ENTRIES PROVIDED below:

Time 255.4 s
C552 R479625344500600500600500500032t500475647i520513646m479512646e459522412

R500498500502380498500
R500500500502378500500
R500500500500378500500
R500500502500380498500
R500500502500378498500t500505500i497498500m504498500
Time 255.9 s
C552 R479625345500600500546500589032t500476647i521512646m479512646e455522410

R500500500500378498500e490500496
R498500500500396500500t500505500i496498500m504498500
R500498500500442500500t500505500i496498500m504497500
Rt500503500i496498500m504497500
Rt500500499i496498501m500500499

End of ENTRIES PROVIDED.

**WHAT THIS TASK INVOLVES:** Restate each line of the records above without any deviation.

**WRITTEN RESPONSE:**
Time 255.4 s
C552 R479625344500600500600500500032t500475647i520513646m479512646e459522412

R500498500502380498500
R500500500502378500500
R500500500500378500500
R500500502500380498500
R500500502500378498500t500505500i497498500m504498500
Time 255.9 s
C552 R479625345500600500546500589032t500476647i521512646m479512646e455522410

R500500500500378498500e490500496
R498500500500396500500t500505500i496498500m504498500
R500498500500442500500t500505500i496498500m504497500
Rt500503500i496498500m504497500
Rt500500499i496498501m500500499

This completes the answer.